Written by Michael Larabel in Linux Gaming on 18 August 2015 at 12:05 AM EDT. Page 1 of 4. 42 Comments.

Yesterday marked the release of DiRT Showdown for Linux as ported over by Virtual Programming using their eON technology. With being able to use it as an automated, reproducible benchmark, I spent most of the day and into the night working on some initial AMD Radeon vs. NVIDIA GeForce graphics card benchmarks using this DiRT game that's finally available to Linux/SteamOS gamers, three years after it was released for Windows. This initial comparison is a 14-way Linux gaming graphics card comparison.

With this being the latest port by Virtual Programming using eON, which is quite controversial with the Linux gaming community given the poor quality of some of their initial ports in the past, I was quite curious about the performance for AMD and NVIDIA graphics with this racing game. Virtual Programming states that the minimum requirement for the game on Linux is using the binary AMD/NVIDIA drivers and having an OpenGL 4.1-capable graphics card with at least 1GB of video RAM. However, their ideal system requirement is a GL4.2-capable card with the newest proprietary drivers. At the moment this game is not supported by the open-source Mesa drivers.
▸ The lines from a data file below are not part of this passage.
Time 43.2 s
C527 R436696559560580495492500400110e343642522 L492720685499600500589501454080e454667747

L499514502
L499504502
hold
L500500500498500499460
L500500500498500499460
The developers also recommend a Core i7 / AMD Bulldozer class CPU and 8GB of system memory, while 4GB of RAM and a dual-core processor is their minimum recommendation.

The graphics cards I tested so far for DiRT Showdown atop Ubuntu 15.04 with the latest proprietary graphics drivers were:

- NVIDIA GeForce GTX 550 Ti
- NVIDIA GeForce GTX 650
- NVIDIA GeForce GTX 680
- NVIDIA GeForce GTX 750
- NVIDIA GeForce GTX 760
- NVIDIA GeForce GTX 780 Ti
- NVIDIA GeForce GTX 970
- NVIDIA GeForce GTX 980 Ti
- NVIDIA GeForce GTX TITAN X
- AMD Radeon HD 7950
- AMD Radeon R9 285
- AMD Radeon R9 290
- AMD Radeon R7 370
- AMD Radeon R9 Fury

The graphics cards tested were the modern graphics cards I had available for testing, aside from extra NVIDIA GPUs that weren't tested since the data points to be shown on the next pages already illustrate the performance levels quite clearly. The proprietary drivers were the NVIDIA 356.05 Beta and Catalyst 15.7. Ubuntu 15.04 x86_64 with the Linux 3.19 kernel was used for testing. The test system was the Core i7 5960X Haswell-E setup that's been frequently used in other Linux graphics articles.